Efficacy and Safety of Lornoxicam in Patients With Mild to Moderate Probable Alzheimer´s Disease.

This study has been terminated.
(Lack of Efficacy)
Sponsor:
Information provided by (Responsible Party):
JSW Lifesciences
ClinicalTrials.gov Identifier:
NCT01117948
First received: May 4, 2010
Last updated: February 1, 2013
Last verified: February 2013
  Purpose

Study title: A multicentre double-blind, placebo-controlled, randomised, parallel-group study to evaluate the safety and efficacy of Lornoxicam in patients with mild to moderate probable Alzheimer's Disease.

Study phase: II

Indication: Alzheimer´s Disease

Investigational product, dose schedule and route of administration: Lornoxicam (8 mg) tablets to be taken orally two times daily (BID) for a period of 6 months.

Reference product, dose, schedule and route of administration: Placebo (8 mg) tablets to be taken orally two times daily (BID) for a period of 6 months.

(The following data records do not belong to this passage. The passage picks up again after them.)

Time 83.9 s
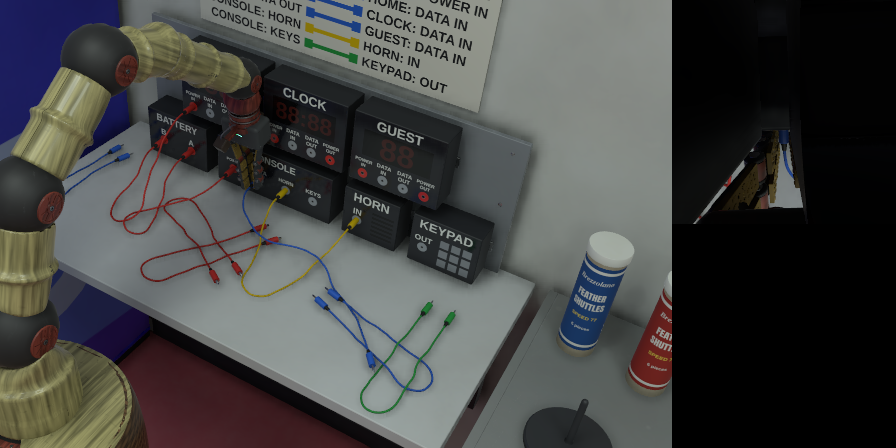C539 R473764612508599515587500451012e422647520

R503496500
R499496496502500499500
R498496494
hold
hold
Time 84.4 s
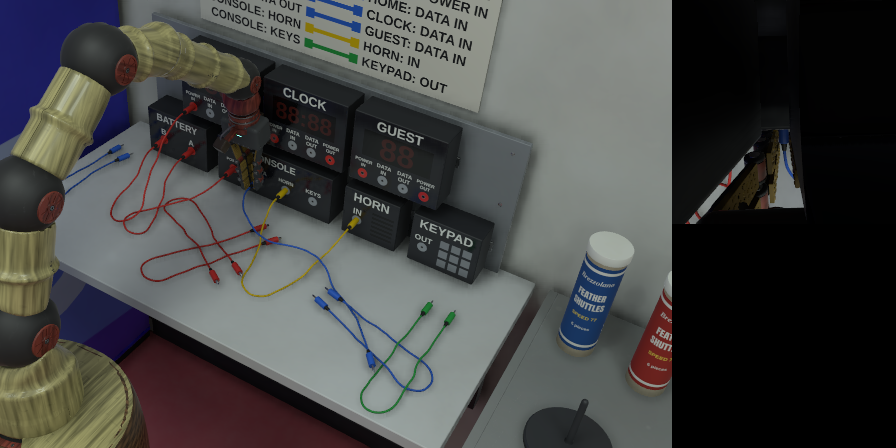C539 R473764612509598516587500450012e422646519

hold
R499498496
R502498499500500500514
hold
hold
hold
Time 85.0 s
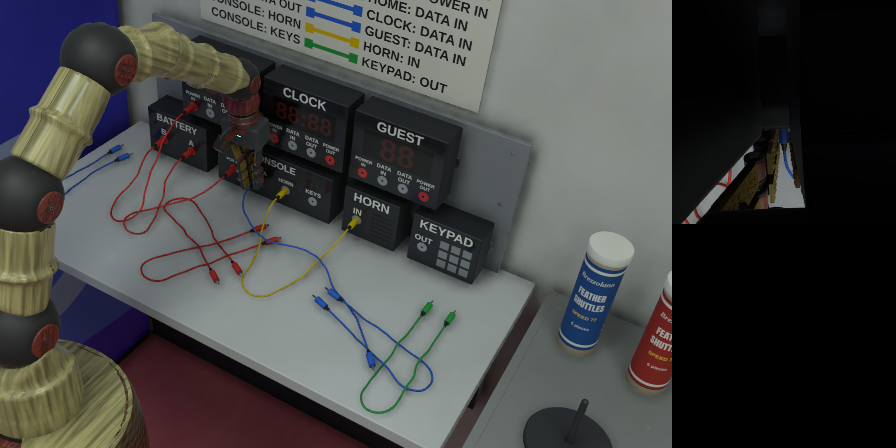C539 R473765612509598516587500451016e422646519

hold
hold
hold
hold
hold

Condition Intervention Phase
Alzheimer´s Disease
Drug: Lornoxicam
Drug: Placebo
Phase 2

Study Type: Interventional
Study Design: Allocation: Randomized
Endpoint Classification: Safety/Efficacy Study
Intervention Model: Parallel Assignment
Masking: Double Blind (Subject, Caregiver, Investigator)
Primary Purpose: Treatment
Official Title: A Multicentre Double-blind, Placebo-controlled, Randomised, Parallel-group Study to Evaluate the Efficacy and Safety of Lornoxicam in Patients With Mild to Moderate Probable Alzheimer´s Disease.

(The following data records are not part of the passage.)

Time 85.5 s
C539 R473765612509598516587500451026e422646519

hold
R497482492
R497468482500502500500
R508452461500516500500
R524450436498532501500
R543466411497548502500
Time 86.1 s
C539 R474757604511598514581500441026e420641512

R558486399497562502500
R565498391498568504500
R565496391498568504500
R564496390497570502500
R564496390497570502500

Resource links provided by NLM:


Further study details as provided by JSW Lifesciences:

Primary Outcome Measures:
  • Cognitive Performance - ADAS-cog+ [ Time Frame: 6 months double blind, 6 months open-label (optional) ] [ Designated as safety issue: No ]

    Alzheimer's disease Assessment Scale, Cognitive Subscale (15 item) Higher scores indicate cognitive impairment. All items are assessed by independent rater (psychologists). The score goes from 0 points (no cognitive impairment) to 95 points (maximum impairment in all 15 items).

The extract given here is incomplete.